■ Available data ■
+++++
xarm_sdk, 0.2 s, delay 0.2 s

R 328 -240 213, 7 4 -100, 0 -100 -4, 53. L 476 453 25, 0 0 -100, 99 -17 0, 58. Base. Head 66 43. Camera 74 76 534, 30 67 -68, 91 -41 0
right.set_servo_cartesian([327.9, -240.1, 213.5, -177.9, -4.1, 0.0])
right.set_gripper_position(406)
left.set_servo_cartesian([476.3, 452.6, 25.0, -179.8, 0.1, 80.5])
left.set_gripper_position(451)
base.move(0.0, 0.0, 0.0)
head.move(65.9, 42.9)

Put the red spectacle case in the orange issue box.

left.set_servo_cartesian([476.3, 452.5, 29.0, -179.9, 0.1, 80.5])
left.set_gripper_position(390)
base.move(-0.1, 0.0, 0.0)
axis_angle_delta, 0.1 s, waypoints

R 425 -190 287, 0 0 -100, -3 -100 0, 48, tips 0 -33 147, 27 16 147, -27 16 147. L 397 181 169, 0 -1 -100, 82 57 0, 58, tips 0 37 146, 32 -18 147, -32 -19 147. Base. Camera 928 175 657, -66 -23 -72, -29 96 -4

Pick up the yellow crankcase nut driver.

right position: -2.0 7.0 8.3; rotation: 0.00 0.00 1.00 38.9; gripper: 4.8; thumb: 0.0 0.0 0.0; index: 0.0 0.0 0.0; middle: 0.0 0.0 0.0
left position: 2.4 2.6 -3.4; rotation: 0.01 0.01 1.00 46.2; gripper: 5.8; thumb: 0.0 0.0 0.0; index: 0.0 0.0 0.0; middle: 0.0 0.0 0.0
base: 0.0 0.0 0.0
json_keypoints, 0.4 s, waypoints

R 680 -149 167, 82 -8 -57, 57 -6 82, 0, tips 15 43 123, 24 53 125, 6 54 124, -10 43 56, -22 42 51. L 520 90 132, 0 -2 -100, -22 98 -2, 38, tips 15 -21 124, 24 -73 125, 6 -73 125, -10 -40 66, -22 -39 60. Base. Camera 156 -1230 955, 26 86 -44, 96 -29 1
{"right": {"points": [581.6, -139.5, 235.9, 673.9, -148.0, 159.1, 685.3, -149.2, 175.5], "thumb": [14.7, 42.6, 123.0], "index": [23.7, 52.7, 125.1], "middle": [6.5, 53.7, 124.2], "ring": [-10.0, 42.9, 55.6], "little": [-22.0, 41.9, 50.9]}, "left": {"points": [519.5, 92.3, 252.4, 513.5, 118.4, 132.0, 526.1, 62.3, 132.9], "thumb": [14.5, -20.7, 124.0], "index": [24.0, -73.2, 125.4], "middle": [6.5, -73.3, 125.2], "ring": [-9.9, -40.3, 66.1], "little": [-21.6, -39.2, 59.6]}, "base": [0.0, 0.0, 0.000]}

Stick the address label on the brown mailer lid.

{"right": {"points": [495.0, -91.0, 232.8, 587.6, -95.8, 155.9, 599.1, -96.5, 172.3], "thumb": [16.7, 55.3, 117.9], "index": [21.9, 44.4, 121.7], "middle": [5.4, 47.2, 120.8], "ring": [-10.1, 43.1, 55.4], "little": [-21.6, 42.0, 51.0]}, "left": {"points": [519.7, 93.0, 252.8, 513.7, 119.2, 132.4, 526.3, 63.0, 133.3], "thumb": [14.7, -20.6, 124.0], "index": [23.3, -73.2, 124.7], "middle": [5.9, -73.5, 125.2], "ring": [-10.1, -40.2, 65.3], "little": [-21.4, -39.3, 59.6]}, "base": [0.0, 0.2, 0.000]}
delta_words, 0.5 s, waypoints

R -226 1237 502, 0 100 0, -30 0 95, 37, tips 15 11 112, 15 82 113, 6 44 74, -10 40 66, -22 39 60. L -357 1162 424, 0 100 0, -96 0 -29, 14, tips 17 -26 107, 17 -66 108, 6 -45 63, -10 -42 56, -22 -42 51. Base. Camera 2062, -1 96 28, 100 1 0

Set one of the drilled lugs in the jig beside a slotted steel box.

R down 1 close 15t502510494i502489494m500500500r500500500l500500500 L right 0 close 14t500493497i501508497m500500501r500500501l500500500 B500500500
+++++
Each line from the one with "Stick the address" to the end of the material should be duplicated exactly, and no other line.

Stick the address label on the brown mailer lid.

{"right": {"points": [495.0, -91.0, 232.8, 587.6, -95.8, 155.9, 599.1, -96.5, 172.3], "thumb": [16.7, 55.3, 117.9], "index": [21.9, 44.4, 121.7], "middle": [5.4, 47.2, 120.8], "ring": [-10.1, 43.1, 55.4], "little": [-21.6, 42.0, 51.0]}, "left": {"points": [519.7, 93.0, 252.8, 513.7, 119.2, 132.4, 526.3, 63.0, 133.3], "thumb": [14.7, -20.6, 124.0], "index": [23.3, -73.2, 124.7], "middle": [5.9, -73.5, 125.2], "ring": [-10.1, -40.2, 65.3], "little": [-21.4, -39.3, 59.6]}, "base": [0.0, 0.2, 0.000]}
delta_words, 0.5 s, waypoints

R -226 1237 502, 0 100 0, -30 0 95, 37, tips 15 11 112, 15 82 113, 6 44 74, -10 40 66, -22 39 60. L -357 1162 424, 0 100 0, -96 0 -29, 14, tips 17 -26 107, 17 -66 108, 6 -45 63, -10 -42 56, -22 -42 51. Base. Camera 2062, -1 96 28, 100 1 0

Set one of the drilled lugs in the jig beside a slotted steel box.

R down 1 close 15t502510494i502489494m500500500r500500500l500500500 L right 0 close 14t500493497i501508497m500500501r500500501l500500500 B500500500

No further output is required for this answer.